In conclusion, m5Cscore can comprehensively assesse the methylation modification pattern of m5C and the corresponding characteristics of immune cell infiltration in clinical practice, so as to further evaluate the immunophenotype of tumor. Meanwhile, m5Cscore can evaluate clinicopathological characteristics of patients, including clinical stage, tumor differentiation level, genetic variation, tumor mutation load and neoantigen load, etc.

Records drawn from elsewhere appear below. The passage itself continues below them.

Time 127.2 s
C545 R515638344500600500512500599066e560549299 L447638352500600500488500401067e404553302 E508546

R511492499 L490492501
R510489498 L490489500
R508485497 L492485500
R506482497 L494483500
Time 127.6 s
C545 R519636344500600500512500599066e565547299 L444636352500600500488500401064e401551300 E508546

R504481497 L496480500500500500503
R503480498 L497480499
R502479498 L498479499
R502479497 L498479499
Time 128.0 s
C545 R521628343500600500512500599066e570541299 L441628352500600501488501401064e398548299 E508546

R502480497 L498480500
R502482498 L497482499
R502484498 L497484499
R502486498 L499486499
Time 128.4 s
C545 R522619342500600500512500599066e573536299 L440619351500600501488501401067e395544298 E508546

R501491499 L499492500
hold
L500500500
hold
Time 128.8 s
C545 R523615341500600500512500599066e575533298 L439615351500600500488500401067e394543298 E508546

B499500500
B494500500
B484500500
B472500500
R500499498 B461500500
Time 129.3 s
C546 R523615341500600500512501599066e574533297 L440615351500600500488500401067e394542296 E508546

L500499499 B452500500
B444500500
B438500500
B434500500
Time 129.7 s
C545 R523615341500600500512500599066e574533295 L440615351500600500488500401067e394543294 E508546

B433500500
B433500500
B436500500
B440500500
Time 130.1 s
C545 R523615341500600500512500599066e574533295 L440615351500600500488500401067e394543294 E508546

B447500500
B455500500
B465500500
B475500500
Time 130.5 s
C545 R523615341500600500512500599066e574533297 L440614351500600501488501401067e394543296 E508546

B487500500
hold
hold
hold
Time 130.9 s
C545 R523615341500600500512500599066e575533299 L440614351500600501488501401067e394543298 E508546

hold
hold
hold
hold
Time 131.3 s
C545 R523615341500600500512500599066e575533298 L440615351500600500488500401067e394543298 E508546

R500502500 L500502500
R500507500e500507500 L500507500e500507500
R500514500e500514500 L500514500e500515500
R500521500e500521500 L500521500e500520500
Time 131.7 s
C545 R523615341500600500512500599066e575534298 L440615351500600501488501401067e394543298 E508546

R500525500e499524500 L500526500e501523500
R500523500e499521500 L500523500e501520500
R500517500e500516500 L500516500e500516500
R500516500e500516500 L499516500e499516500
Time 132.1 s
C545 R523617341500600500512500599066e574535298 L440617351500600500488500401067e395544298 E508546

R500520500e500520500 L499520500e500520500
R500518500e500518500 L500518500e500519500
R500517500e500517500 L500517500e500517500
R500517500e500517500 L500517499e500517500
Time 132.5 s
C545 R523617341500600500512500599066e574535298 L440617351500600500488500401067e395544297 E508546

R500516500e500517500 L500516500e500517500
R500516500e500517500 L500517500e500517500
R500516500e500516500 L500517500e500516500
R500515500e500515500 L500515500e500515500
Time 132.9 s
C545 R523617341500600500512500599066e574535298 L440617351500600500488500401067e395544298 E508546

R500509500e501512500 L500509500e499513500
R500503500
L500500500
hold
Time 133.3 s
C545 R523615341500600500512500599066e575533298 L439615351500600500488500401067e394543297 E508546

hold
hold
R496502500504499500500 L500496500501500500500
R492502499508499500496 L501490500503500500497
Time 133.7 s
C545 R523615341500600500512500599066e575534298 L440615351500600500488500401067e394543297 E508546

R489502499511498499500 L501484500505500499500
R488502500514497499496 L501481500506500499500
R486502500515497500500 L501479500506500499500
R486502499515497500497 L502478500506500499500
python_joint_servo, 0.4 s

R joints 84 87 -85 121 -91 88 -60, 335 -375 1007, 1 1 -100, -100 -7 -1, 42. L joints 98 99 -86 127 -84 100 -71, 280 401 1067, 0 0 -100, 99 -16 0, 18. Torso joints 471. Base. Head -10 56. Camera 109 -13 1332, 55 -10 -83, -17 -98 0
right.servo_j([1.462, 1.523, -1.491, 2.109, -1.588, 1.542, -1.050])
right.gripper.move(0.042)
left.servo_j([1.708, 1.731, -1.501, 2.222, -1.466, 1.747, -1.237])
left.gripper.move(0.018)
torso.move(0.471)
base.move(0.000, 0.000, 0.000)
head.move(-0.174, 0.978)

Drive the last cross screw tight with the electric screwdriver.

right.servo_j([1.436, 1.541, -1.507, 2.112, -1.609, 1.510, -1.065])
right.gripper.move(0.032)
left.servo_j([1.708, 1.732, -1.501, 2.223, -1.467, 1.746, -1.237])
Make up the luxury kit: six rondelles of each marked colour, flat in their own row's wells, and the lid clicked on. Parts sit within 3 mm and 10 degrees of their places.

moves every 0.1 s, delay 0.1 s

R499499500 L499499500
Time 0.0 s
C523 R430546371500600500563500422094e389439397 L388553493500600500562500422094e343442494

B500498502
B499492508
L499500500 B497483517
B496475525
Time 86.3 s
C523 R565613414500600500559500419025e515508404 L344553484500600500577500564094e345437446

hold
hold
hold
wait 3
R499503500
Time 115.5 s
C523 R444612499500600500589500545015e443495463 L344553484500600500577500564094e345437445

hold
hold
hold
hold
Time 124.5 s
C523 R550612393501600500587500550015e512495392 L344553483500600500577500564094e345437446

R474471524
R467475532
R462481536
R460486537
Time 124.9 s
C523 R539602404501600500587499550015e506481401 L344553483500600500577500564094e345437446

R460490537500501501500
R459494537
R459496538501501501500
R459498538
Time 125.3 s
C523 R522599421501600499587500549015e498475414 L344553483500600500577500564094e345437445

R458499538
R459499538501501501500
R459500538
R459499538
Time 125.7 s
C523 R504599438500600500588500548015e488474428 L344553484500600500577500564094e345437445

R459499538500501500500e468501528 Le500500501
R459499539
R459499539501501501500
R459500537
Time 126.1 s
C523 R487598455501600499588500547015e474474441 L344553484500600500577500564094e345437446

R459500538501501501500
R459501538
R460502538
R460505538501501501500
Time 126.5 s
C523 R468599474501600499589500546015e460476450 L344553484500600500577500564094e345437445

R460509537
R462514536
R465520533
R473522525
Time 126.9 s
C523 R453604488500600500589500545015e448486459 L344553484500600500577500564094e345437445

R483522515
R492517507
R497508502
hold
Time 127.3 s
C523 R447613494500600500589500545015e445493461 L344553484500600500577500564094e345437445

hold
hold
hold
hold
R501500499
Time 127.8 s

In addition, m5Cscore can be used as an effective independent prognostic biomarker to evaluate the prognosis of patients, and it can also be used to predict the clinical response to anti-PD-L1 /PD-1 immunotherapy. Moreover, our study has provided some novel insights into the mechanisms of TME landscape change and tumor immunotherapy. For example, modifying the mode of modification targeted at m5C regulation and genes associated with the m5C phenotype to further reverse the TME immune cell invasion or stromal invasion, which transforms the "cold tumor" into a "hot tumor". Contribute to the development of new immunotherapy drugs for cancer in the future. Our results provide new ideas for identifying different tumor immune TME phenotypes, improving patients' clinical response to immunotherapy, and promoting personalized treatment of tumors.